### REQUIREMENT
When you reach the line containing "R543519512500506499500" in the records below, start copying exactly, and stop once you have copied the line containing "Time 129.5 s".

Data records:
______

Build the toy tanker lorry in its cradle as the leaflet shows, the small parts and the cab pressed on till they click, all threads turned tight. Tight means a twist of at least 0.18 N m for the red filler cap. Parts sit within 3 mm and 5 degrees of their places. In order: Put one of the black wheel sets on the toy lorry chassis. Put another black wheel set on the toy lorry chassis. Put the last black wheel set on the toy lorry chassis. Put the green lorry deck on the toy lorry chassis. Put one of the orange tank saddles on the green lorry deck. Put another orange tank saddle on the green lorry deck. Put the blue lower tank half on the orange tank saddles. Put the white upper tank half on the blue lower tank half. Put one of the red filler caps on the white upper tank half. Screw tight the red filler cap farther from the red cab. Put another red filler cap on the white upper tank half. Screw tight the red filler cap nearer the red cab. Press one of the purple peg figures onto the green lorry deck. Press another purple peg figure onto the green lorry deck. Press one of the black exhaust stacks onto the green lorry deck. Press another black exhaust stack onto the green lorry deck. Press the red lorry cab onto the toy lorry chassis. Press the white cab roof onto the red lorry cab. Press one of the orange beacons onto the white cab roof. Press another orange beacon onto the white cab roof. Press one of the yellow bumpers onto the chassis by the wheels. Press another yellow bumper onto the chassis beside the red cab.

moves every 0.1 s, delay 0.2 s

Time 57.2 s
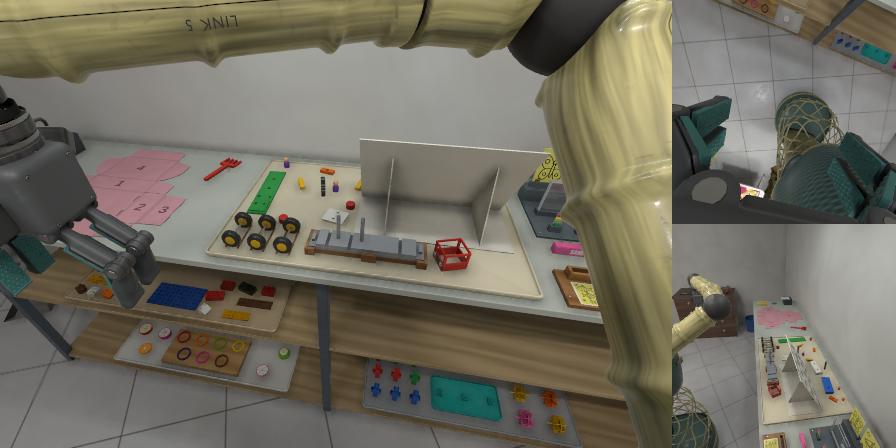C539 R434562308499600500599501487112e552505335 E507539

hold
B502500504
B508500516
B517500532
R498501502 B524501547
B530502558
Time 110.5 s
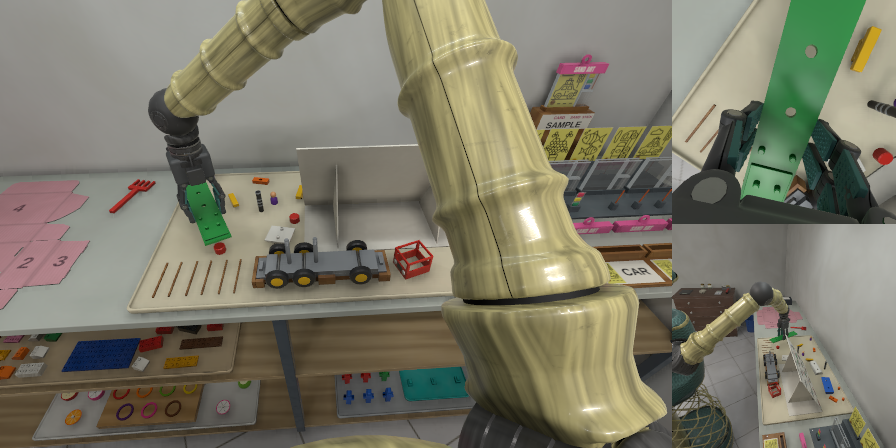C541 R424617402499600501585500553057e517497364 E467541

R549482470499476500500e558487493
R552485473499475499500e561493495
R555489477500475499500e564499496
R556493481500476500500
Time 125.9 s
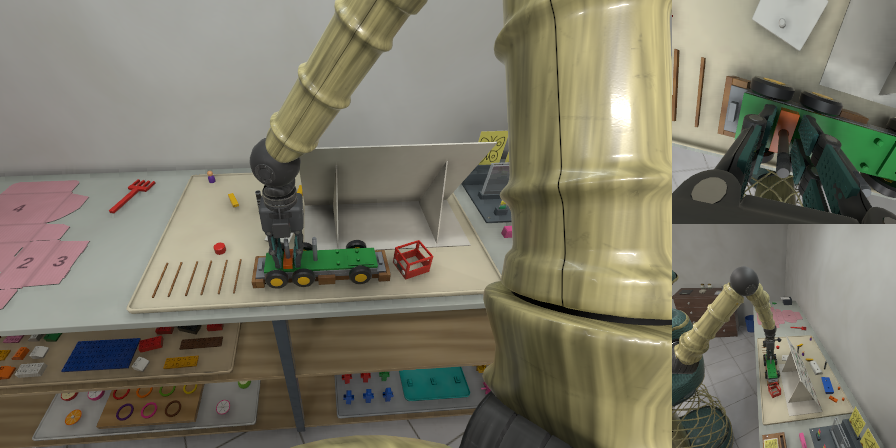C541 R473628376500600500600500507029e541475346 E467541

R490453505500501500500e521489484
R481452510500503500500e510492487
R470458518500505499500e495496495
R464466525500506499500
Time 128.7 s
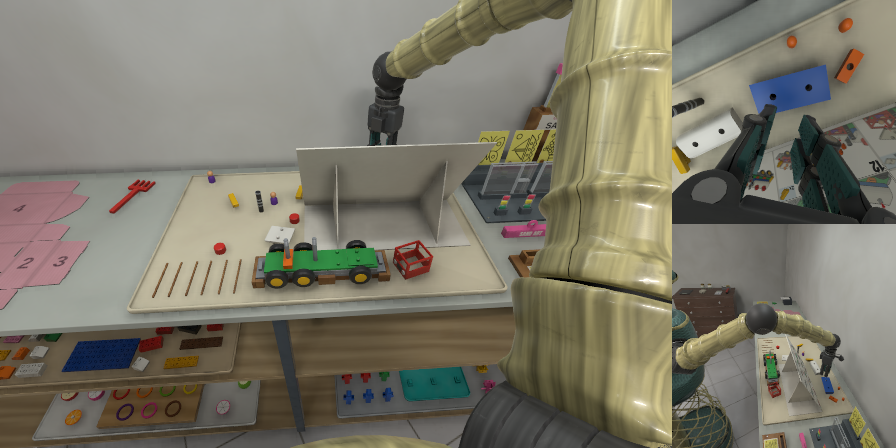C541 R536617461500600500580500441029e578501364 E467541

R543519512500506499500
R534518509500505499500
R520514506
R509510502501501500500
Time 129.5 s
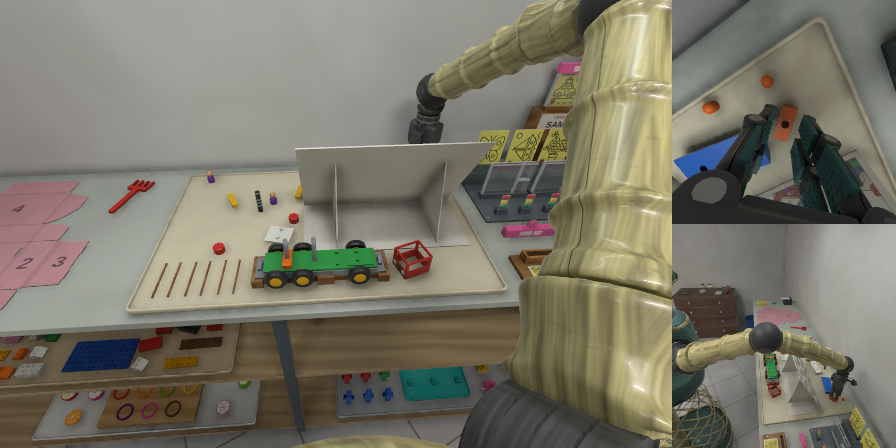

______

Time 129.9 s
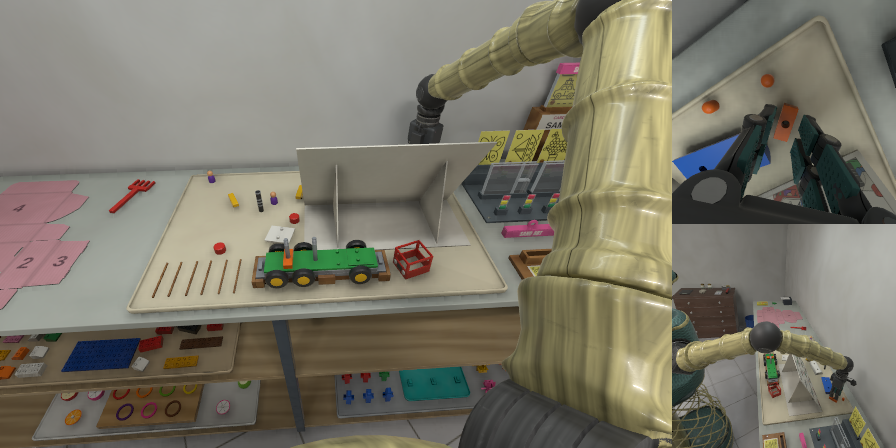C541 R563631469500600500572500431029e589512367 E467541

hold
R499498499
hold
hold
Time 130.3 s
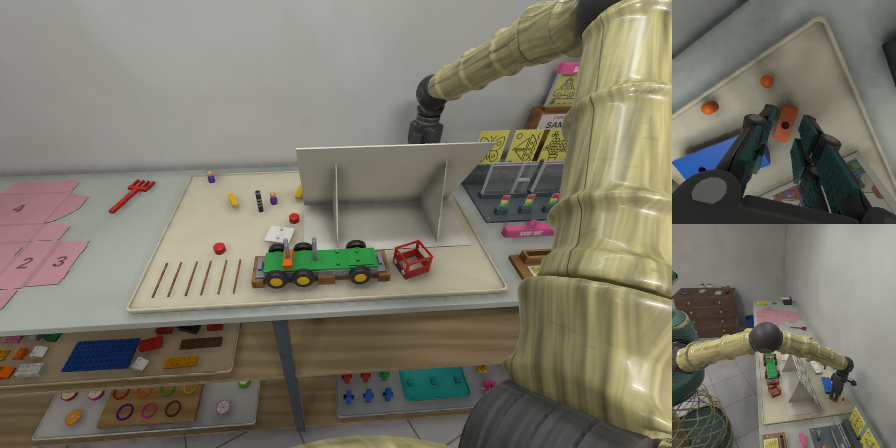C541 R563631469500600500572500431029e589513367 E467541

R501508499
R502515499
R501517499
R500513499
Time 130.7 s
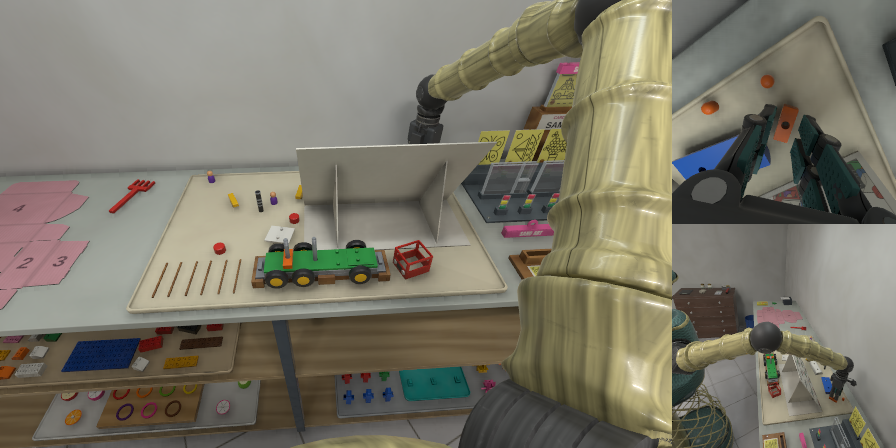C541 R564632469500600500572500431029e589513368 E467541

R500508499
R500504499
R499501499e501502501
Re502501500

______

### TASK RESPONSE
R543519512500506499500
R534518509500505499500
R520514506
R509510502501501500500
Time 129.5 s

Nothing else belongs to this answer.